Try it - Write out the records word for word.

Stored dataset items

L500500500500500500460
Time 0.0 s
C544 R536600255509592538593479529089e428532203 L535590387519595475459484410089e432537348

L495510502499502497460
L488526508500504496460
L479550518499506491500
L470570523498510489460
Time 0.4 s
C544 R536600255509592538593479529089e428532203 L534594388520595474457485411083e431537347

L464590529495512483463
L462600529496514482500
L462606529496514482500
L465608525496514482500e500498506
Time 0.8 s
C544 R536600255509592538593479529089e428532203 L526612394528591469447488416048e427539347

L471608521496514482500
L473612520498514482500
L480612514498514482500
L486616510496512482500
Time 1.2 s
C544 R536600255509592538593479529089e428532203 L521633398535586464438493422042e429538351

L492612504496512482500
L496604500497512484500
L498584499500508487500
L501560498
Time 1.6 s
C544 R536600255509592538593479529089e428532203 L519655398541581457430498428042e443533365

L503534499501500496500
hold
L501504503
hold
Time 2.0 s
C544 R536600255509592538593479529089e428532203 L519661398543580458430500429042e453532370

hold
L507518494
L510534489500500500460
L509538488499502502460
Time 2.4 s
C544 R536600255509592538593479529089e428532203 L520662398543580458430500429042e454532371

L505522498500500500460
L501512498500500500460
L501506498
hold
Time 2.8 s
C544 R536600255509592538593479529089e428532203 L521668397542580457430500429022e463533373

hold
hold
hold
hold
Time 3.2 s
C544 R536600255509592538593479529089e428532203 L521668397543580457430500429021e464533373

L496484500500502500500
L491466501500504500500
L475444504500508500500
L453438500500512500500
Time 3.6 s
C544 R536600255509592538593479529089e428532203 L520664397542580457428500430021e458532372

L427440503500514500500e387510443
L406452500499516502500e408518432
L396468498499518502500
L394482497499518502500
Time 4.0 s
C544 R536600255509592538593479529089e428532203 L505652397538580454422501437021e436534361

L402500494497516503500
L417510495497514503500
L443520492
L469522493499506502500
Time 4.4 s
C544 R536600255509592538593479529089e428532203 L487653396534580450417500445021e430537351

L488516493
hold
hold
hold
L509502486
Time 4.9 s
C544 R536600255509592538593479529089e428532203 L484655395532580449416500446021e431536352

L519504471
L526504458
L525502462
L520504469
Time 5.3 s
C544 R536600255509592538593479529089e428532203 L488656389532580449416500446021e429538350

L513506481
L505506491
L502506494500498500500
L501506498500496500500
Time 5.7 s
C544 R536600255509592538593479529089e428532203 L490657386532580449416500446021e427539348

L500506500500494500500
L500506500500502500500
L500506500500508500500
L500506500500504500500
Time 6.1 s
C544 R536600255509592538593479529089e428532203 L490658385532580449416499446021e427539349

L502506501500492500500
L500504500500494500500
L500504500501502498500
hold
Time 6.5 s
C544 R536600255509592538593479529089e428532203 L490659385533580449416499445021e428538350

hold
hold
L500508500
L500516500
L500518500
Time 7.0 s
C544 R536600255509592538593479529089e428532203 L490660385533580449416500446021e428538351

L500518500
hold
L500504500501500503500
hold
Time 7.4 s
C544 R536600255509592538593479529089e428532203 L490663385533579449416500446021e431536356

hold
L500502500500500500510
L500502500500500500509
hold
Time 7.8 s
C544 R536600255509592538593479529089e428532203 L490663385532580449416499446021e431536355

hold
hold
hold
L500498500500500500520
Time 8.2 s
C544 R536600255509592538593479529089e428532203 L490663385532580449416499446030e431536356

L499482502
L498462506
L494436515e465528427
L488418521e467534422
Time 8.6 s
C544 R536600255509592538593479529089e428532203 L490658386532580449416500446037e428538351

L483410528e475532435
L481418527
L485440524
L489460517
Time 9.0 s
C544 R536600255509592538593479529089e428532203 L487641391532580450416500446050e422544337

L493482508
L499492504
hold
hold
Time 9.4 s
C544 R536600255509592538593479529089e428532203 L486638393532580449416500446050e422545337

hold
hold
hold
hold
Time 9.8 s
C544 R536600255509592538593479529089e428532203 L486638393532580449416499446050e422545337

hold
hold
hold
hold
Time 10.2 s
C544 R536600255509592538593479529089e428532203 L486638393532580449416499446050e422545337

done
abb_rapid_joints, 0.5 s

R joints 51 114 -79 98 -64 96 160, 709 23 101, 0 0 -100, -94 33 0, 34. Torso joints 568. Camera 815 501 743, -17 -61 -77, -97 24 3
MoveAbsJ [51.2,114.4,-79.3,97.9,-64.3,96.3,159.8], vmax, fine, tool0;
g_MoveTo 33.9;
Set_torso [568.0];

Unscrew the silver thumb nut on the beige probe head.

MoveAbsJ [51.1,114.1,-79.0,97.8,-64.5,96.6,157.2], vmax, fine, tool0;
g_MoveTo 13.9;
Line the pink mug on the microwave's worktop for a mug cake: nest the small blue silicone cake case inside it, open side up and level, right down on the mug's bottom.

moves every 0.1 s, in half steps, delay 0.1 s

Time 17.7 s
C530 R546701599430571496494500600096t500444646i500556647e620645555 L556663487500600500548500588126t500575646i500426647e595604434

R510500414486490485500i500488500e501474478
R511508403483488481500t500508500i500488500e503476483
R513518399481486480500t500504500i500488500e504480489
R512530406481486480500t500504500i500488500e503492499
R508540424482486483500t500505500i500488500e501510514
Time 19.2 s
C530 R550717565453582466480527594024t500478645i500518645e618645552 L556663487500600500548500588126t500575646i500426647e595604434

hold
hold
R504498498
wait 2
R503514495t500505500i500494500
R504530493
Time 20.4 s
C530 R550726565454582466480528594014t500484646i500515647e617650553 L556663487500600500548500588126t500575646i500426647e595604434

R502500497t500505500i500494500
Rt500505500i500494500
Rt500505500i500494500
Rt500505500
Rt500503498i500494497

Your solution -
L500500500500500500460
Time 0.0 s
C544 R536600255509592538593479529089e428532203 L535590387519595475459484410089e432537348

L495510502499502497460
L488526508500504496460
L479550518499506491500
L470570523498510489460
Time 0.4 s
C544 R536600255509592538593479529089e428532203 L534594388520595474457485411083e431537347

L464590529495512483463
L462600529496514482500
L462606529496514482500
L465608525496514482500e500498506
Time 0.8 s
C544 R536600255509592538593479529089e428532203 L526612394528591469447488416048e427539347

L471608521496514482500
L473612520498514482500
L480612514498514482500
L486616510496512482500
Time 1.2 s
C544 R536600255509592538593479529089e428532203 L521633398535586464438493422042e429538351

L492612504496512482500
L496604500497512484500
L498584499500508487500
L501560498
Time 1.6 s
C544 R536600255509592538593479529089e428532203 L519655398541581457430498428042e443533365

L503534499501500496500
hold
L501504503
hold
Time 2.0 s
C544 R536600255509592538593479529089e428532203 L519661398543580458430500429042e453532370

hold
L507518494
L510534489500500500460
L509538488499502502460
Time 2.4 s
C544 R536600255509592538593479529089e428532203 L520662398543580458430500429042e454532371

L505522498500500500460
L501512498500500500460
L501506498
hold
Time 2.8 s
C544 R536600255509592538593479529089e428532203 L521668397542580457430500429022e463533373

hold
hold
hold
hold
Time 3.2 s
C544 R536600255509592538593479529089e428532203 L521668397543580457430500429021e464533373

L496484500500502500500
L491466501500504500500
L475444504500508500500
L453438500500512500500
Time 3.6 s
C544 R536600255509592538593479529089e428532203 L520664397542580457428500430021e458532372

L427440503500514500500e387510443
L406452500499516502500e408518432
L396468498499518502500
L394482497499518502500
Time 4.0 s
C544 R536600255509592538593479529089e428532203 L505652397538580454422501437021e436534361

L402500494497516503500
L417510495497514503500
L443520492
L469522493499506502500
Time 4.4 s
C544 R536600255509592538593479529089e428532203 L487653396534580450417500445021e430537351

L488516493
hold
hold
hold
L509502486
Time 4.9 s
C544 R536600255509592538593479529089e428532203 L484655395532580449416500446021e431536352

L519504471
L526504458
L525502462
L520504469
Time 5.3 s
C544 R536600255509592538593479529089e428532203 L488656389532580449416500446021e429538350

L513506481
L505506491
L502506494500498500500
L501506498500496500500
Time 5.7 s
C544 R536600255509592538593479529089e428532203 L490657386532580449416500446021e427539348

L500506500500494500500
L500506500500502500500
L500506500500508500500
L500506500500504500500
Time 6.1 s
C544 R536600255509592538593479529089e428532203 L490658385532580449416499446021e427539349

L502506501500492500500
L500504500500494500500
L500504500501502498500
hold
Time 6.5 s
C544 R536600255509592538593479529089e428532203 L490659385533580449416499445021e428538350

hold
hold
L500508500
L500516500
L500518500
Time 7.0 s
C544 R536600255509592538593479529089e428532203 L490660385533580449416500446021e428538351

L500518500
hold
L500504500501500503500
hold
Time 7.4 s
C544 R536600255509592538593479529089e428532203 L490663385533579449416500446021e431536356

hold
L500502500500500500510
L500502500500500500509
hold
Time 7.8 s
C544 R536600255509592538593479529089e428532203 L490663385532580449416499446021e431536355

hold
hold
hold
L500498500500500500520
Time 8.2 s
C544 R536600255509592538593479529089e428532203 L490663385532580449416499446030e431536356

L499482502
L498462506
L494436515e465528427
L488418521e467534422
Time 8.6 s
C544 R536600255509592538593479529089e428532203 L490658386532580449416500446037e428538351

L483410528e475532435
L481418527
L485440524
L489460517
Time 9.0 s
C544 R536600255509592538593479529089e428532203 L487641391532580450416500446050e422544337

L493482508
L499492504
hold
hold
Time 9.4 s
C544 R536600255509592538593479529089e428532203 L486638393532580449416500446050e422545337

hold
hold
hold
hold
Time 9.8 s
C544 R536600255509592538593479529089e428532203 L486638393532580449416499446050e422545337

hold
hold
hold
hold
Time 10.2 s
C544 R536600255509592538593479529089e428532203 L486638393532580449416499446050e422545337

done
abb_rapid_joints, 0.5 s

R joints 51 114 -79 98 -64 96 160, 709 23 101, 0 0 -100, -94 33 0, 34. Torso joints 568. Camera 815 501 743, -17 -61 -77, -97 24 3
MoveAbsJ [51.2,114.4,-79.3,97.9,-64.3,96.3,159.8], vmax, fine, tool0;
g_MoveTo 33.9;
Set_torso [568.0];

Unscrew the silver thumb nut on the beige probe head.

MoveAbsJ [51.1,114.1,-79.0,97.8,-64.5,96.6,157.2], vmax, fine, tool0;
g_MoveTo 13.9;
Line the pink mug on the microwave's worktop for a mug cake: nest the small blue silicone cake case inside it, open side up and level, right down on the mug's bottom.

moves every 0.1 s, in half steps, delay 0.1 s

Time 17.7 s
C530 R546701599430571496494500600096t500444646i500556647e620645555 L556663487500600500548500588126t500575646i500426647e595604434

R510500414486490485500i500488500e501474478
R511508403483488481500t500508500i500488500e503476483
R513518399481486480500t500504500i500488500e504480489
R512530406481486480500t500504500i500488500e503492499
R508540424482486483500t500505500i500488500e501510514
Time 19.2 s
C530 R550717565453582466480527594024t500478645i500518645e618645552 L556663487500600500548500588126t500575646i500426647e595604434

hold
hold
R504498498
wait 2
R503514495t500505500i500494500
R504530493
Time 20.4 s
C530 R550726565454582466480528594014t500484646i500515647e617650553 L556663487500600500548500588126t500575646i500426647e595604434

R502500497t500505500i500494500
Rt500505500i500494500
Rt500505500i500494500
Rt500505500
Rt500503498i500494497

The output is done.